Now suppose $g\in ker(\phi)$. By division algorithm, we can write:
$$g(x)=q(x)(x-2-i)+r(x)$$
where $deg(r(x))<deg(x-2-i)=1$. Thus, $deg(r(x))=0$. Hence, $r(x)=c$ for some constant $c\in\mathbb{R}$. Now,
$$\phi(g(x))=\phi(q(x))\phi(x-2-i)+\phi(c)$$
$$\Rightarrow 0=q(2+i)(2+i-2-i)+c$$
Therefore, $c=0$. Hence, $ker(\phi)\subseteq ((x-2-i))$ and thus $ker(\phi)=((x-2-i))$.
But in the solutions it is given that $ker(\phi)=((x^2−4x+5))$. Where did I go wrong?
Note: $(x^2−4x+5)=(x-(2+i))(x-(2-i))$
Edit: The proof I gave is very silly as $(x-2-i)\notin\mathbb{R}[x]$.
$(x-2-i)\notin\mathbb{R}[x]$ because $i$ is a complex number. So, the answer is wrong.

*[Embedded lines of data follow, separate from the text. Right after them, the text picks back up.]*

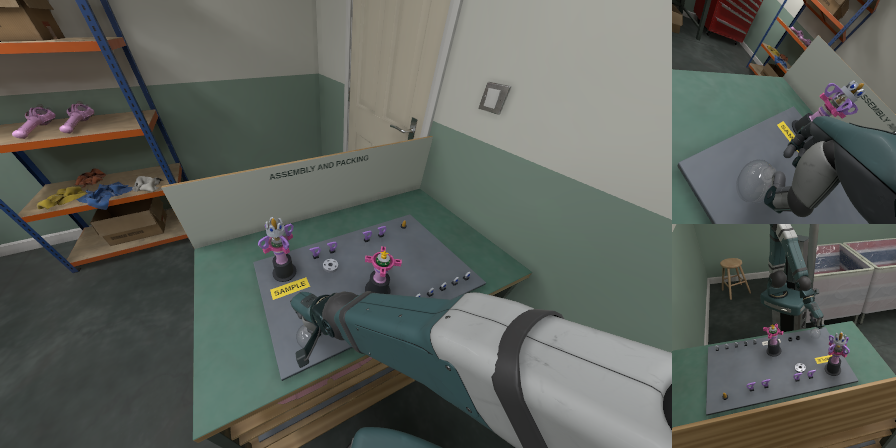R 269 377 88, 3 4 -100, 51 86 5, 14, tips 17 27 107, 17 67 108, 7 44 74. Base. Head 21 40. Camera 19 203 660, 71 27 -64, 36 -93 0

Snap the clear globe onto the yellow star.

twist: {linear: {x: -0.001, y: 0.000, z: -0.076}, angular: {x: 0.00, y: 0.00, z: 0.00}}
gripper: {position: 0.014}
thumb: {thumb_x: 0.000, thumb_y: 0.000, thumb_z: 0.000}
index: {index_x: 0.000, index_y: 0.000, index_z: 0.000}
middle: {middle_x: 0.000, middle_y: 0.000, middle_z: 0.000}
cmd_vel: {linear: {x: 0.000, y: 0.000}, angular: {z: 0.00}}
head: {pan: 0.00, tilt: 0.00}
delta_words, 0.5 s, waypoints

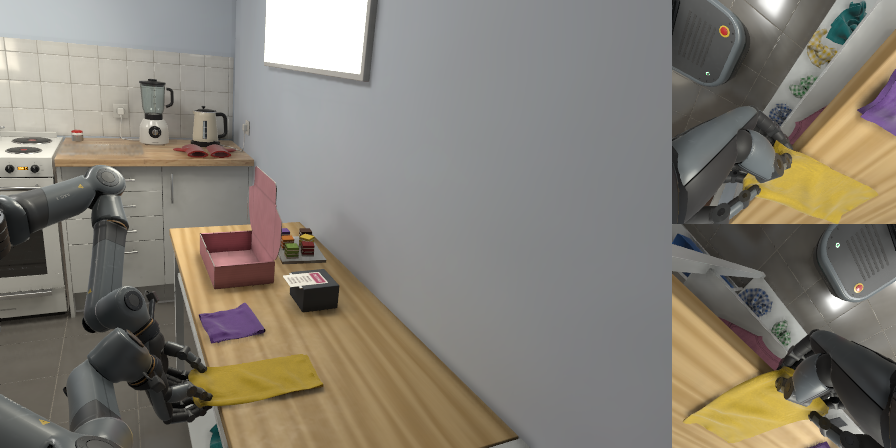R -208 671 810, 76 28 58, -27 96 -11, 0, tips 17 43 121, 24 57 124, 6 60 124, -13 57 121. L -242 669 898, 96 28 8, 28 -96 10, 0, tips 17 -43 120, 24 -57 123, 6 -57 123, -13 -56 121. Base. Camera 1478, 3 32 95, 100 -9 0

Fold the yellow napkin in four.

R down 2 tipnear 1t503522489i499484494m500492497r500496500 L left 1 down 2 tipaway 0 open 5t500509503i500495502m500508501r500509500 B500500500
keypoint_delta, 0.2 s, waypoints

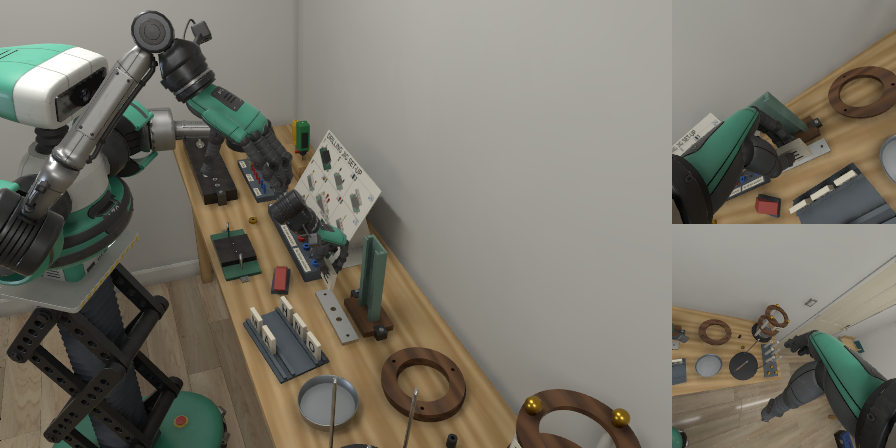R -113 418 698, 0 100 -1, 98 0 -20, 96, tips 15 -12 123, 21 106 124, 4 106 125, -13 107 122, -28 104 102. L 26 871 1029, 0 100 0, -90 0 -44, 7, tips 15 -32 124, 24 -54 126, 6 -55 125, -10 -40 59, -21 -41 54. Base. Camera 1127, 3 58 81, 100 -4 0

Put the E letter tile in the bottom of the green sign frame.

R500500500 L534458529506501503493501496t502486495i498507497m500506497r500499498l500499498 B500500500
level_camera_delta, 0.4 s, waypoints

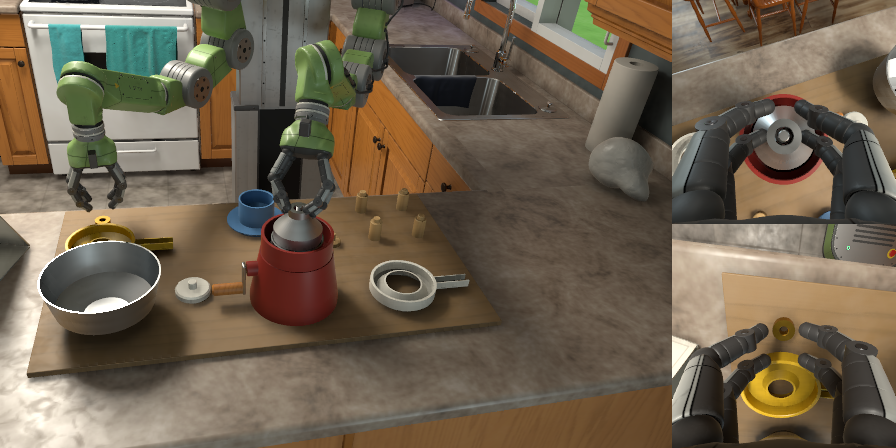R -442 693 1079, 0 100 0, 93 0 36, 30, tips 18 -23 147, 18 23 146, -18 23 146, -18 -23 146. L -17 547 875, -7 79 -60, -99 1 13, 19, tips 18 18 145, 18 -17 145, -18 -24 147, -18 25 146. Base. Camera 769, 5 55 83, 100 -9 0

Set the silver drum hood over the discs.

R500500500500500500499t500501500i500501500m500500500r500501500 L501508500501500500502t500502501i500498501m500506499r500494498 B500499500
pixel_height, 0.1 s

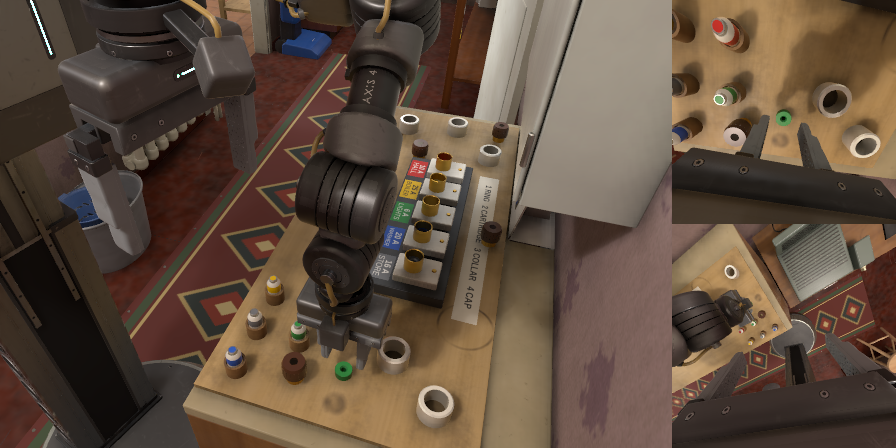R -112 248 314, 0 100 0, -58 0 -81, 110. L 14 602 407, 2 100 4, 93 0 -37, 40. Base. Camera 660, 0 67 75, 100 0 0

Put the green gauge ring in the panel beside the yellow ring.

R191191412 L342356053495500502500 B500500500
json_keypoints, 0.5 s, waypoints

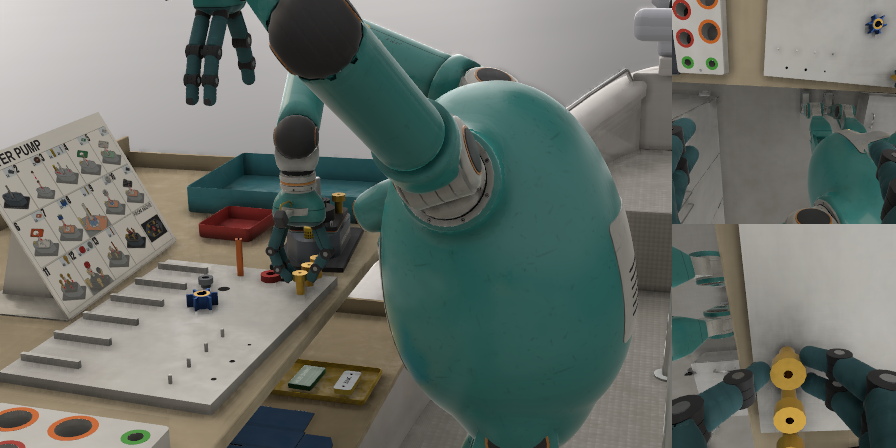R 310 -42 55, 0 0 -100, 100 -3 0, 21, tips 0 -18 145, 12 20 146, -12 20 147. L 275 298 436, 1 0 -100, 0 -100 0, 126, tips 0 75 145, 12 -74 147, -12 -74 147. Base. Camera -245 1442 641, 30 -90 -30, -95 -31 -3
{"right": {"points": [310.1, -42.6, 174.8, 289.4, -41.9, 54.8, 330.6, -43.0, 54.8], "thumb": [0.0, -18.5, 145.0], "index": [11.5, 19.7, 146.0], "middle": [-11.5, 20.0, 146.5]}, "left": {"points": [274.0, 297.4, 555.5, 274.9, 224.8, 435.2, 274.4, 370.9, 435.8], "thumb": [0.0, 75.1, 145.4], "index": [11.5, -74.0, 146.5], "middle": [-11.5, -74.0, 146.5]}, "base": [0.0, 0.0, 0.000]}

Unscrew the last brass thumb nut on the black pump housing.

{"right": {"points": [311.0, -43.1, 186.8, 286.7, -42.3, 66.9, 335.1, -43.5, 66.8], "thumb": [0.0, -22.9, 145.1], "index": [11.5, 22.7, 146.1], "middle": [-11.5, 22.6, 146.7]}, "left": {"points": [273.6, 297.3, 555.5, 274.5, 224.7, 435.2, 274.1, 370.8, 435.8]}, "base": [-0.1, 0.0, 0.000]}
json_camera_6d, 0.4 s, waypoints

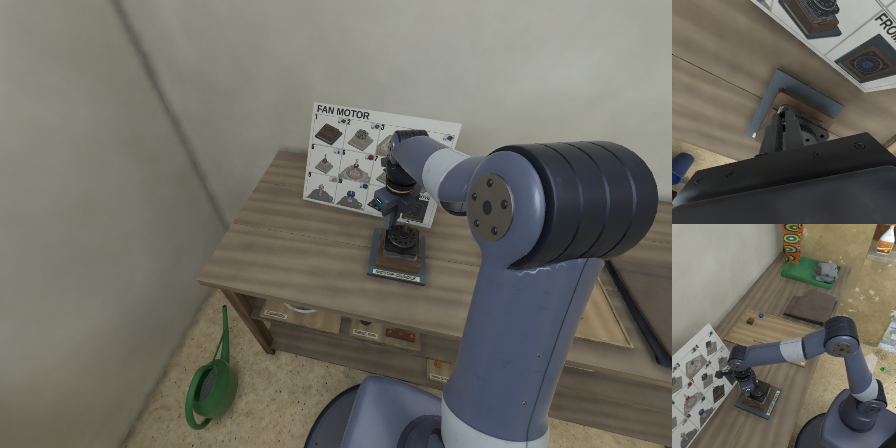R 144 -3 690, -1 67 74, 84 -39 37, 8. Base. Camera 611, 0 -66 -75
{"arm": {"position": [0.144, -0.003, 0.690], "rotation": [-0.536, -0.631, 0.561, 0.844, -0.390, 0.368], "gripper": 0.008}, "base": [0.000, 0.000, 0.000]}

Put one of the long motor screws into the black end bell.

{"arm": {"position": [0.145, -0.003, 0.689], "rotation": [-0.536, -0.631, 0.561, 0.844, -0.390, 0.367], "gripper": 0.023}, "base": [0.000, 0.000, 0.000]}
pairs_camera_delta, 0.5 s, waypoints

Since $(x^2-4x+5)=(x-(2+i))(x-(2-i))$, hence $((x^2-4x+5))\subseteq ker(\phi)$. Conversely, let $f\in ker(\phi))$. By division algorithm we can write $f(x)=g(x)+r(x)$ where $g(x)\in((x^2-4x+5))$ and $r(x)=r_0+r_1 x$ and $r_0,r_1\in\mathbb{R}$. Now, $\phi(f(x))=\phi(g(x))+\phi(r(x))=r_0+r_1(2+i)$ which is zero only if $r_0=r_1=0$. So, $f=g\in((x^2-4x+5))$. Thus $ker(\phi)\subseteq((x^2-4x+5))$.
So, $ker(\phi)=((x^2-4x+5))$.